DEKLARASI SBSI KAB.LEMBATA



LEMBATABidikntt, Momentum bersejarah tercipta di Kabupaten Lembata dengan deklarasi pembentukan Serikat Buruh Sejahtera Indonesia (SBSI). Acara ini dihadiri langsung oleh Ambrosius Muda Weruin Selaku Ketua Koordinator Daerah (Pemerhati buruh) SBSI, serta Ketua DPC SBSI Lembata, Matheus Ratu, S.P, yang menyampaikan sambutan penuh semangat dan apresiasi.


Pemerhati buruh Ambrosius muda Weruin, Rabu (25/03/2026) menegaskan bahwa terbentuknya serikat buruh di Lembata adalah hasil kebersamaan pekerja yang dengan cara masing-masing bergabung untuk memperjuangkan hak mereka.


“Kami mengucapkan selamat kepada teman-teman pengurus yang sudah dibentuk dan hari ini kita deklarasi di tempat ini. Luar biasanya karena di awal pembentukan kepengurusan serikat baru ini, Bapak Kadis Nagatras sendiri hadir bersama kita untuk mendiskusikan pendatukan kepengurusan ini,” ujarnya.


Ambros juga menjelaskan struktur SBSI yang terdiri dari tiga tahapan organisasi: Konfederasi, Federasi, dan Serikat.  


Sementara itu, Ketua DPC SBSI Lembata, Matheus Ratu, S.P, menekankan bahwa deklarasi ini bukanlah sebuah kebetulan, melainkan langkah nyata menciptakan sejarah baru bagi buruh di Lembata.


“Hari ini kita tidak sedang dalam satu situasi kebetulan, tetapi kita justru menjadi orang-orang yang akan menciptakan sebuah sejarah baru,” tegasnya.  


Matheus menceritakan proses komunikasi singkat dengan Pemerhati buruh SBSI, Ambros, yang dengan cepat merespons ajakan untuk hadir di Lembata.

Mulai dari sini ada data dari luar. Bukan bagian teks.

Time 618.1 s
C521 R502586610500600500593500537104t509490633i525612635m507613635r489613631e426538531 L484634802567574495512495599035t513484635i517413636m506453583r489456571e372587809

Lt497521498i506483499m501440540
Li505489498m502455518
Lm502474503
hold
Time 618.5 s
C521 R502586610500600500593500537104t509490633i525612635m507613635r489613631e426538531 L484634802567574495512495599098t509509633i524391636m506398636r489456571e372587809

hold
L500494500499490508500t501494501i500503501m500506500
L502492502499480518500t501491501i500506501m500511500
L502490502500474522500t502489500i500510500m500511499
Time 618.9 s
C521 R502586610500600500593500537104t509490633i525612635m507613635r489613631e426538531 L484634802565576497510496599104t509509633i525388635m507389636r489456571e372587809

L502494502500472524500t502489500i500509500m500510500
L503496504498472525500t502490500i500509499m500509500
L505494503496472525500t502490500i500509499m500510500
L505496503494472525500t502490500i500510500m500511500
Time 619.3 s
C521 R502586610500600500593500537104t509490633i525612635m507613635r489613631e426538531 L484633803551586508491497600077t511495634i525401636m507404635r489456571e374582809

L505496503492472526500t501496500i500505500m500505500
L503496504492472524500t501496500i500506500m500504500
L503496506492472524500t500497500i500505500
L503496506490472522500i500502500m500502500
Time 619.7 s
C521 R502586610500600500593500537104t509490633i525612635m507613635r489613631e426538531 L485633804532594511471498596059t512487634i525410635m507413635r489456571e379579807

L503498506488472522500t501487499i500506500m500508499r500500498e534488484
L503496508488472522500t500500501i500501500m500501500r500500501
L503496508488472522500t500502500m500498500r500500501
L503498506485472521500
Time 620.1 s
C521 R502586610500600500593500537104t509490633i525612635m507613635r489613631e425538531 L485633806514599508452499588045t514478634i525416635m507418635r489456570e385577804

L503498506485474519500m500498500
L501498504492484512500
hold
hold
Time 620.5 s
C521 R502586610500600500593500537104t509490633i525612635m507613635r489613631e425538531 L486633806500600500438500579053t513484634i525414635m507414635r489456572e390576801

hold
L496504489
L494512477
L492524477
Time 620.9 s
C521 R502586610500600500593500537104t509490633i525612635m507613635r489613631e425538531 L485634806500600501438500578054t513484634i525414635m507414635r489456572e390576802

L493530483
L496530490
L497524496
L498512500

“Begitu Pak Ambros tahu dari Lembata hadir, beliau bilang siap ke Lembata. Saya langsung jawab, ‘Lembata siap tunggu,'' ungkapnya.


Pertemuan tersebut kemudian berkembang menjadi diskusi intensif hingga akhirnya terlaksana deklarasi.


Dalam sambutannya, Matheus menegaskan keyakinannya bahwa SBSI akan menjadi organisasi yang diperhitungkan di masa depan.


“Saya punya keyakinan, organisasi ini ke depannya sangat diabuni oleh siapa saja dan sangat diperhitungkan oleh siapa saja. Kalau semua kekuatan ini kita satukan, tidak satu pun yang bisa melawan kita dalam perjalanan ke depan,” katanya penuh optimisme.


Ia juga mengajak seluruh anggota untuk percaya diri dan tidak ragu bergabung dalam organisasi.


Matheus menambahkan bahwa ke depan SBSI Lembata akan menyusun program kerja, termasuk audiensi dengan Bupati dan DPR, khususnya komisi yang menangani isu migran dan buruh.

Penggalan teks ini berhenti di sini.